Tinha medo de perder o brilho caso se afastasse dela. E sabia que, uma vez liberto, jamais voltaria. Por isso ficava, a piscar, luz débil de uma estrelinha desgarrada.
Natal ganhou coragem e deixou a mãe alcoólica, os gatos incestuosos e a mansão decadente, onde a humidade laborava, incessante, emprestando às paredes uma rede capilar que se estendia às canalizações e aos ossos das vigas mestras.

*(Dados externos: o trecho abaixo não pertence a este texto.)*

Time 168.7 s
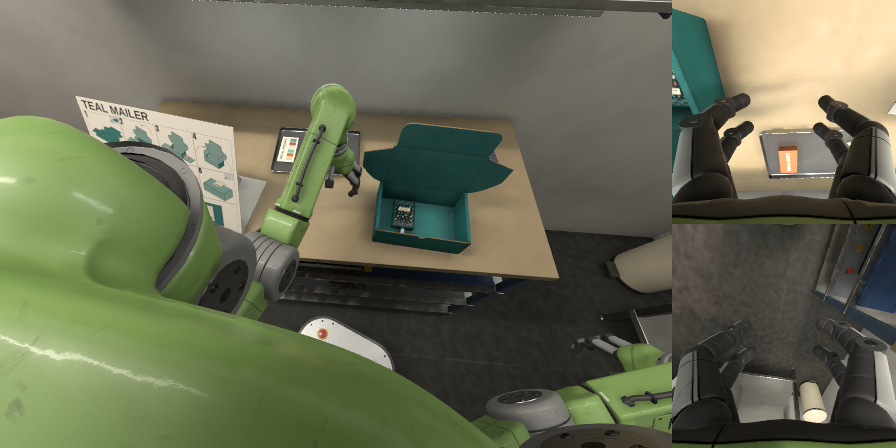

Percorreu estradas desertas, atalhos no meio dos bosques, ribeiros, povoações perdidas nos caminhos, e no céu nocturno a estrela da manhã indicava-lhe o destino. Chegou à cidade três dias depois. Mergulhou nas ruas junto ao porto, pejadas de mendigos, cães vadios, ladrões, drogados, putas e chulos. Em breve se tornou um membro daquela pequena comunidade diversificada, unida na miséria e num espírito de fraternidade que ele jamais conhecera. Fez amizade com uma anã de dimensões perfeitas que se contorcia em posições acrobáticas de tirar o fôlego aos transeuntes, enquanto ele tocava acordeão. A chuva de moedas que caía no cesto junto aos seus pés era suficiente para lhe manter viçosas as mãos e as articulações da bailarina. À noite, a moça esquecia estas habilidades e entregava-se aos clientes que pagavam um extra para foder uma anã de proporções harmoniosas, uma raridade, porventura satisfazendo algum apetite secreto de pedofilia. Natal deixou crescer a barba, que rapidamente se encheu de fios brancos, para perplexidade geral. Começaram a chamar-lhe Pai Natal, por graça, e o nome pegou.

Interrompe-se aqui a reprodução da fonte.